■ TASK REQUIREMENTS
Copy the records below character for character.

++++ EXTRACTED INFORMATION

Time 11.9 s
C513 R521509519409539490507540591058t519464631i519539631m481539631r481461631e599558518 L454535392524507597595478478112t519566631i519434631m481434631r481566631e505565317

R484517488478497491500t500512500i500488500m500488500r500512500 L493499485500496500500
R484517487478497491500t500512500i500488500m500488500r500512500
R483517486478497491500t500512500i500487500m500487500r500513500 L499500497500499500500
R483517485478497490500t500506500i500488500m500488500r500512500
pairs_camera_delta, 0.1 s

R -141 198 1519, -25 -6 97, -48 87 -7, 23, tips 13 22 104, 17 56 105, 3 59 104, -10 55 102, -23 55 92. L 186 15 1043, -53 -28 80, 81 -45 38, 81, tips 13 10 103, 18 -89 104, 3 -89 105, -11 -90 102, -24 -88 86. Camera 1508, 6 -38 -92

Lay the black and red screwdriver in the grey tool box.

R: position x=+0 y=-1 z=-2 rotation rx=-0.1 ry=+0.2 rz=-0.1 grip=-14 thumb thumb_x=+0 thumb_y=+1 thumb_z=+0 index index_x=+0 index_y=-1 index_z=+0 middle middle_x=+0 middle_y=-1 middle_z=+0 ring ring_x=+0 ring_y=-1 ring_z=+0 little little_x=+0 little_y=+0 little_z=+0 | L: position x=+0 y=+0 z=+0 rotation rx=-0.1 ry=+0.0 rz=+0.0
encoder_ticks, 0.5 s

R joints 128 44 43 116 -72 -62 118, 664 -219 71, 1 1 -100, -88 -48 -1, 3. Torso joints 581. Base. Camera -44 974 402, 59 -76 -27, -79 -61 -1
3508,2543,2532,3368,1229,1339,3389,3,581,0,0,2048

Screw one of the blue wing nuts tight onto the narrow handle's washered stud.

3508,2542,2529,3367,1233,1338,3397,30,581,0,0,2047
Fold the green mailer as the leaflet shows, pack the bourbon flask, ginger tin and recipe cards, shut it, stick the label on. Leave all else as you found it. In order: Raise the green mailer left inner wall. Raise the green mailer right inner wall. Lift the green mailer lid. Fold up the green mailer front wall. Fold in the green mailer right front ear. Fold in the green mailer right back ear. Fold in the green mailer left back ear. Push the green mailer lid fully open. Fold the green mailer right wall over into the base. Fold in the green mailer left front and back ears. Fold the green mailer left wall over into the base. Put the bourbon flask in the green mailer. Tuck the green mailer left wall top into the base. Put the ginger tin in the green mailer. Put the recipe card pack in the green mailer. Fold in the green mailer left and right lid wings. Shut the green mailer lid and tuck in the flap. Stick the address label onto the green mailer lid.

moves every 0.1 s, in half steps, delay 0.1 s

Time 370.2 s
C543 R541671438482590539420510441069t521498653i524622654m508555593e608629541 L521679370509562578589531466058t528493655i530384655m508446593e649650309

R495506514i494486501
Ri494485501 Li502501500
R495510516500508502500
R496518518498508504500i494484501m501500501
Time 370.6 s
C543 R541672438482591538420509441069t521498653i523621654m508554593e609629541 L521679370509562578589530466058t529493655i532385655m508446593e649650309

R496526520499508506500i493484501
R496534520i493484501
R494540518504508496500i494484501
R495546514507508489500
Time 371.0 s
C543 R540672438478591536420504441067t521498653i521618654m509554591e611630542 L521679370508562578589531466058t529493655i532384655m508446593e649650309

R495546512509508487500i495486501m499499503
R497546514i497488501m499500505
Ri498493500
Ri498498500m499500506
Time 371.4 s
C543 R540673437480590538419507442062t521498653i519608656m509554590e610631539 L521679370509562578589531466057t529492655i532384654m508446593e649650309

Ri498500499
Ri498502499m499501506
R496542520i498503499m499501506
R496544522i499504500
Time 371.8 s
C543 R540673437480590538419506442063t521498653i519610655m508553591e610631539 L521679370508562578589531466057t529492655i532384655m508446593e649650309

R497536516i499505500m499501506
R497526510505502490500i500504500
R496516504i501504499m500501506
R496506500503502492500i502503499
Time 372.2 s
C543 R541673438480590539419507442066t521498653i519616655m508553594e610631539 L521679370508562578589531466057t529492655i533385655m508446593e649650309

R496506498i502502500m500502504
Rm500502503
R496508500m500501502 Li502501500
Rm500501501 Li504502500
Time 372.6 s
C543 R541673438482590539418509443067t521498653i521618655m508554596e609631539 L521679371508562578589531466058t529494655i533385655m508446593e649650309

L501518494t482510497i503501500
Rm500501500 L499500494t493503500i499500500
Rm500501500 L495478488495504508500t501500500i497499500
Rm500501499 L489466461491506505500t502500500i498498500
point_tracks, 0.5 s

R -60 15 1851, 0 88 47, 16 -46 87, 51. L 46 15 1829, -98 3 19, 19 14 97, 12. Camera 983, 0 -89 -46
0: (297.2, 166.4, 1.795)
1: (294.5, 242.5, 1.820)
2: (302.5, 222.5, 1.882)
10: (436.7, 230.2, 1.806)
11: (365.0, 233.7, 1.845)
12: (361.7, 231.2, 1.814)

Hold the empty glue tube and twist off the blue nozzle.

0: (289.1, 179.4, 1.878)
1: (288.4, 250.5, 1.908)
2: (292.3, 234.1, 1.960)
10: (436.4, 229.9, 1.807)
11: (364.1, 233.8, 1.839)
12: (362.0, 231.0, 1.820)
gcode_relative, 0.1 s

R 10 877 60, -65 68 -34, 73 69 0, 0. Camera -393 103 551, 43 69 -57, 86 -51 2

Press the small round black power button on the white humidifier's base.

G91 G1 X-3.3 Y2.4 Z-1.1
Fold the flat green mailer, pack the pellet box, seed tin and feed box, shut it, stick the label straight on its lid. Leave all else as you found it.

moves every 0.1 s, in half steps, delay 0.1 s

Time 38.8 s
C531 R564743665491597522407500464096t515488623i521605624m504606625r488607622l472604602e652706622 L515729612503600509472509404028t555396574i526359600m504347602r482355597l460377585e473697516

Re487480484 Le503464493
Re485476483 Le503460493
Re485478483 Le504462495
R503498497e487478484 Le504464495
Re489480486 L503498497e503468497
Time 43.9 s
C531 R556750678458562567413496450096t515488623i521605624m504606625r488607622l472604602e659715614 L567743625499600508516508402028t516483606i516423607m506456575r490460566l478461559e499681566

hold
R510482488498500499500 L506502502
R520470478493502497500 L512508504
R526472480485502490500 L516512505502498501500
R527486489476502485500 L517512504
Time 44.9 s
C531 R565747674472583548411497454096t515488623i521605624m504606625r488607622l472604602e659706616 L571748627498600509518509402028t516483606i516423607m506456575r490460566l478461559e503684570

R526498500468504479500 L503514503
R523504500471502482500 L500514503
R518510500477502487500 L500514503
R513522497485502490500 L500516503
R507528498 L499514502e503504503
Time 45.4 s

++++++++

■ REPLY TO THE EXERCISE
Time 11.9 s
C513 R521509519409539490507540591058t519464631i519539631m481539631r481461631e599558518 L454535392524507597595478478112t519566631i519434631m481434631r481566631e505565317

R484517488478497491500t500512500i500488500m500488500r500512500 L493499485500496500500
R484517487478497491500t500512500i500488500m500488500r500512500
R483517486478497491500t500512500i500487500m500487500r500513500 L499500497500499500500
R483517485478497490500t500506500i500488500m500488500r500512500
pairs_camera_delta, 0.1 s

R -141 198 1519, -25 -6 97, -48 87 -7, 23, tips 13 22 104, 17 56 105, 3 59 104, -10 55 102, -23 55 92. L 186 15 1043, -53 -28 80, 81 -45 38, 81, tips 13 10 103, 18 -89 104, 3 -89 105, -11 -90 102, -24 -88 86. Camera 1508, 6 -38 -92

Lay the black and red screwdriver in the grey tool box.

R: position x=+0 y=-1 z=-2 rotation rx=-0.1 ry=+0.2 rz=-0.1 grip=-14 thumb thumb_x=+0 thumb_y=+1 thumb_z=+0 index index_x=+0 index_y=-1 index_z=+0 middle middle_x=+0 middle_y=-1 middle_z=+0 ring ring_x=+0 ring_y=-1 ring_z=+0 little little_x=+0 little_y=+0 little_z=+0 | L: position x=+0 y=+0 z=+0 rotation rx=-0.1 ry=+0.0 rz=+0.0
encoder_ticks, 0.5 s

R joints 128 44 43 116 -72 -62 118, 664 -219 71, 1 1 -100, -88 -48 -1, 3. Torso joints 581. Base. Camera -44 974 402, 59 -76 -27, -79 -61 -1
3508,2543,2532,3368,1229,1339,3389,3,581,0,0,2048

Screw one of the blue wing nuts tight onto the narrow handle's washered stud.

3508,2542,2529,3367,1233,1338,3397,30,581,0,0,2047
Fold the green mailer as the leaflet shows, pack the bourbon flask, ginger tin and recipe cards, shut it, stick the label on. Leave all else as you found it. In order: Raise the green mailer left inner wall. Raise the green mailer right inner wall. Lift the green mailer lid. Fold up the green mailer front wall. Fold in the green mailer right front ear. Fold in the green mailer right back ear. Fold in the green mailer left back ear. Push the green mailer lid fully open. Fold the green mailer right wall over into the base. Fold in the green mailer left front and back ears. Fold the green mailer left wall over into the base. Put the bourbon flask in the green mailer. Tuck the green mailer left wall top into the base. Put the ginger tin in the green mailer. Put the recipe card pack in the green mailer. Fold in the green mailer left and right lid wings. Shut the green mailer lid and tuck in the flap. Stick the address label onto the green mailer lid.

moves every 0.1 s, in half steps, delay 0.1 s

Time 370.2 s
C543 R541671438482590539420510441069t521498653i524622654m508555593e608629541 L521679370509562578589531466058t528493655i530384655m508446593e649650309

R495506514i494486501
Ri494485501 Li502501500
R495510516500508502500
R496518518498508504500i494484501m501500501
Time 370.6 s
C543 R541672438482591538420509441069t521498653i523621654m508554593e609629541 L521679370509562578589530466058t529493655i532385655m508446593e649650309

R496526520499508506500i493484501
R496534520i493484501
R494540518504508496500i494484501
R495546514507508489500
Time 371.0 s
C543 R540672438478591536420504441067t521498653i521618654m509554591e611630542 L521679370508562578589531466058t529493655i532384655m508446593e649650309

R495546512509508487500i495486501m499499503
R497546514i497488501m499500505
Ri498493500
Ri498498500m499500506
Time 371.4 s
C543 R540673437480590538419507442062t521498653i519608656m509554590e610631539 L521679370509562578589531466057t529492655i532384654m508446593e649650309

Ri498500499
Ri498502499m499501506
R496542520i498503499m499501506
R496544522i499504500
Time 371.8 s
C543 R540673437480590538419506442063t521498653i519610655m508553591e610631539 L521679370508562578589531466057t529492655i532384655m508446593e649650309

R497536516i499505500m499501506
R497526510505502490500i500504500
R496516504i501504499m500501506
R496506500503502492500i502503499
Time 372.2 s
C543 R541673438480590539419507442066t521498653i519616655m508553594e610631539 L521679370508562578589531466057t529492655i533385655m508446593e649650309

R496506498i502502500m500502504
Rm500502503
R496508500m500501502 Li502501500
Rm500501501 Li504502500
Time 372.6 s
C543 R541673438482590539418509443067t521498653i521618655m508554596e609631539 L521679371508562578589531466058t529494655i533385655m508446593e649650309

L501518494t482510497i503501500
Rm500501500 L499500494t493503500i499500500
Rm500501500 L495478488495504508500t501500500i497499500
Rm500501499 L489466461491506505500t502500500i498498500
point_tracks, 0.5 s

R -60 15 1851, 0 88 47, 16 -46 87, 51. L 46 15 1829, -98 3 19, 19 14 97, 12. Camera 983, 0 -89 -46
0: (297.2, 166.4, 1.795)
1: (294.5, 242.5, 1.820)
2: (302.5, 222.5, 1.882)
10: (436.7, 230.2, 1.806)
11: (365.0, 233.7, 1.845)
12: (361.7, 231.2, 1.814)

Hold the empty glue tube and twist off the blue nozzle.

0: (289.1, 179.4, 1.878)
1: (288.4, 250.5, 1.908)
2: (292.3, 234.1, 1.960)
10: (436.4, 229.9, 1.807)
11: (364.1, 233.8, 1.839)
12: (362.0, 231.0, 1.820)
gcode_relative, 0.1 s

R 10 877 60, -65 68 -34, 73 69 0, 0. Camera -393 103 551, 43 69 -57, 86 -51 2

Press the small round black power button on the white humidifier's base.

G91 G1 X-3.3 Y2.4 Z-1.1
Fold the flat green mailer, pack the pellet box, seed tin and feed box, shut it, stick the label straight on its lid. Leave all else as you found it.

moves every 0.1 s, in half steps, delay 0.1 s

Time 38.8 s
C531 R564743665491597522407500464096t515488623i521605624m504606625r488607622l472604602e652706622 L515729612503600509472509404028t555396574i526359600m504347602r482355597l460377585e473697516

Re487480484 Le503464493
Re485476483 Le503460493
Re485478483 Le504462495
R503498497e487478484 Le504464495
Re489480486 L503498497e503468497
Time 43.9 s
C531 R556750678458562567413496450096t515488623i521605624m504606625r488607622l472604602e659715614 L567743625499600508516508402028t516483606i516423607m506456575r490460566l478461559e499681566

hold
R510482488498500499500 L506502502
R520470478493502497500 L512508504
R526472480485502490500 L516512505502498501500
R527486489476502485500 L517512504
Time 44.9 s
C531 R565747674472583548411497454096t515488623i521605624m504606625r488607622l472604602e659706616 L571748627498600509518509402028t516483606i516423607m506456575r490460566l478461559e503684570

R526498500468504479500 L503514503
R523504500471502482500 L500514503
R518510500477502487500 L500514503
R513522497485502490500 L500516503
R507528498 L499514502e503504503
Time 45.4 s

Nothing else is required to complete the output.